For many years, this was one of the only official live Hendrix releases available (and arguably the best). It’s recently been rereleased as a four-disc box set culled from six shows over three nights in October 1968. The high point could be this magnificent version of “Hey Joe.” The pristine soundboard quality recording doesn’t hurt, either.

3. “Voodoo Child (Slight Return)”/Rainbow Bridge/July 30, 1970

Another perennially popular Hendrix tune to cover, this spine-tingler was culled from the Rainbow Bridge Concert, a free performance Jimi gave amidst a meditation cult in Hawaii, to be used for a movie of the same name. Apart from the great performance, this is some of the best video quality you can find of Hendrix in his final year. Bonus: Hawaiian hippies!

2. “Machine Gun”/Fillmore East/Jan. 1, 1970

The definitive reading of Hendrix’s anti-war/pro-soldier opus took place at the New Year’s Eve show that would later be released as the Band of Gypsys album, since he had shed the Experience of Noel Redding and Mitch Mitchell in favor of Buddy Miles and Billy Cox.
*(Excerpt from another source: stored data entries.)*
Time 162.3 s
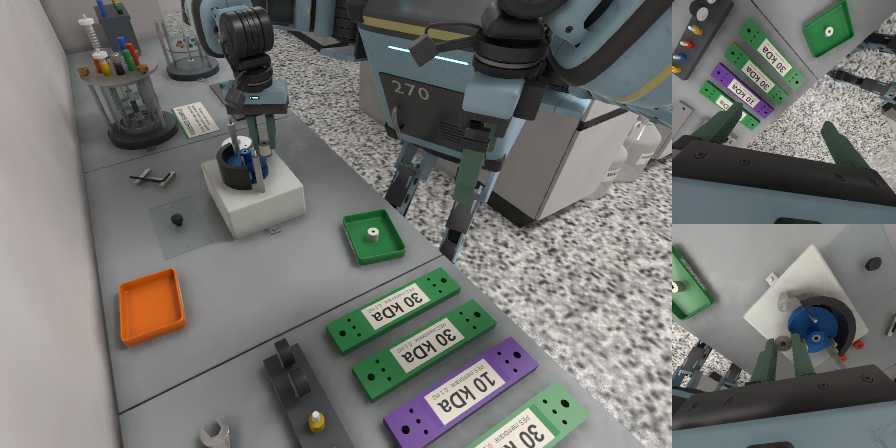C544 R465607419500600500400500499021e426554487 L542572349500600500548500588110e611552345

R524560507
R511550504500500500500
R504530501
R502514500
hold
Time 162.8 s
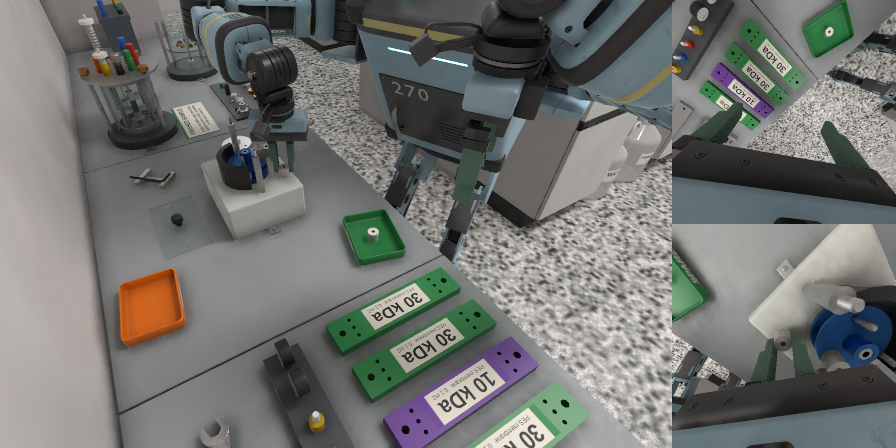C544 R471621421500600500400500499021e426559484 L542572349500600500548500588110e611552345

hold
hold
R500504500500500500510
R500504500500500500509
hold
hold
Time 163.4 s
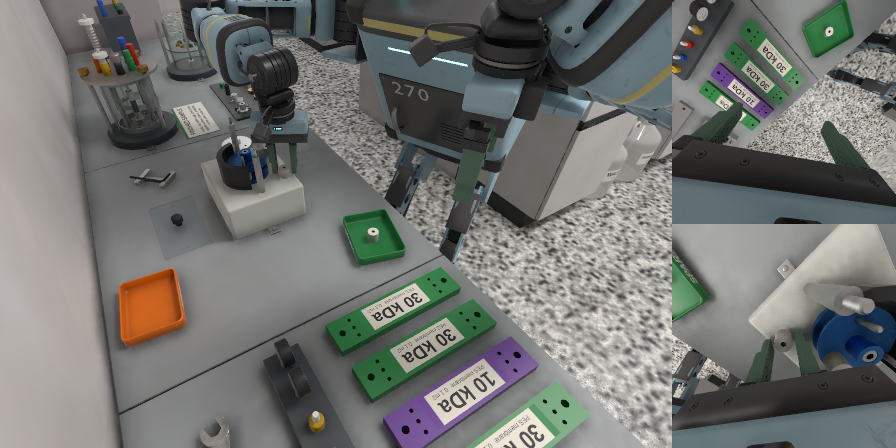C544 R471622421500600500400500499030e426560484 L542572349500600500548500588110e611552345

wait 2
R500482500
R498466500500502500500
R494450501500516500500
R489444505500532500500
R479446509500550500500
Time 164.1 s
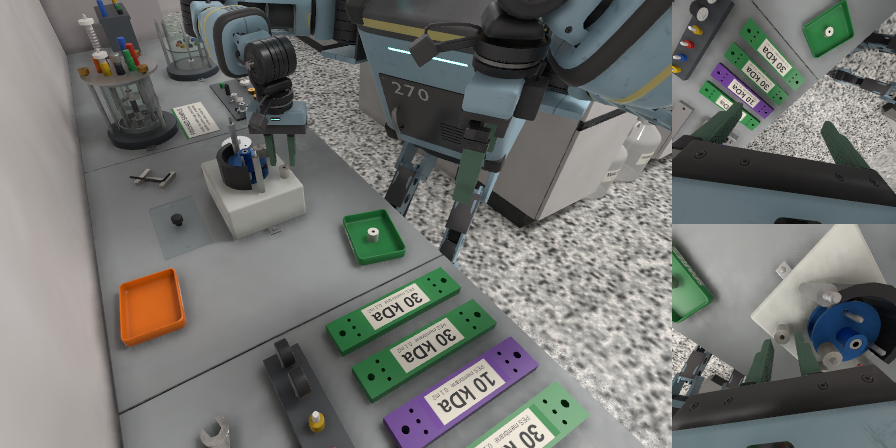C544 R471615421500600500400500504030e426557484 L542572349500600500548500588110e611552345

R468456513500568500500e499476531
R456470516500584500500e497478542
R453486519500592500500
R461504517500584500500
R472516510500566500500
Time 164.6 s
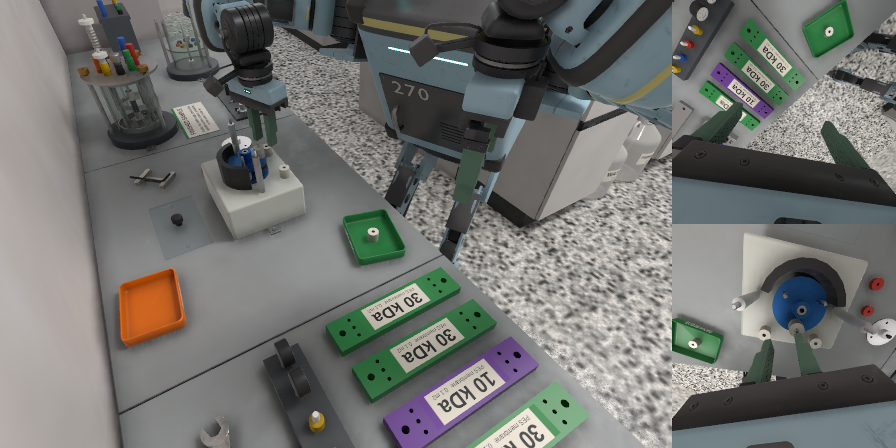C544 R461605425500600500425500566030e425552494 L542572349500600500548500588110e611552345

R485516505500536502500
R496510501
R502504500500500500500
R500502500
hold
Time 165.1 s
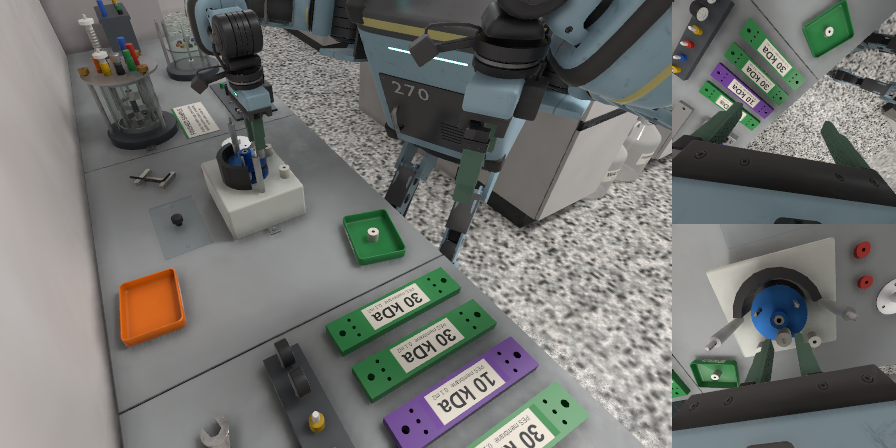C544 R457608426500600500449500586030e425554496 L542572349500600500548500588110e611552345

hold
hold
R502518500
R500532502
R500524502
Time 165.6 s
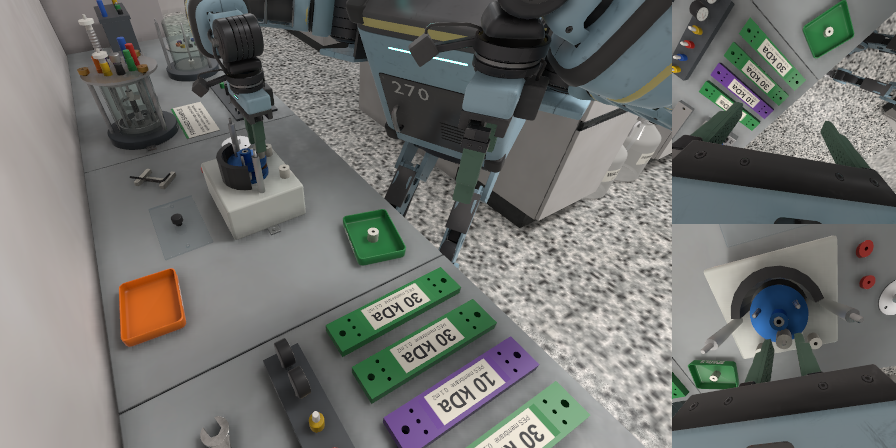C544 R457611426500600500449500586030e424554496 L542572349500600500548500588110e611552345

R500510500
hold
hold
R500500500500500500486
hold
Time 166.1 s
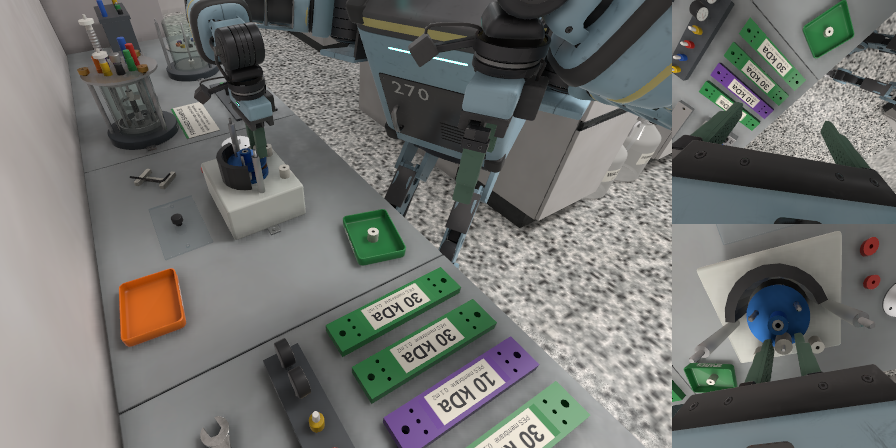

Pay attention to the solo that starts at 4:24. It’s a master class in allowing technique and emotion to ride side by side.

1. “Killing Floor”/Monterey Pop Festival/June 18, 1967

By now, the backstory is legend. Behind the scenes, Hendrix and The Who debated over who would follow whom, in part because they both planned instrument-destroying finales. After losing a coin toss, Hendrix promised to pull out all the stops. And that he did, not only by famously setting his Stratocaster on fire at the end, but through the jaw-dropping rhythm playing that begins his opener, a hopped-up take on the blues standard.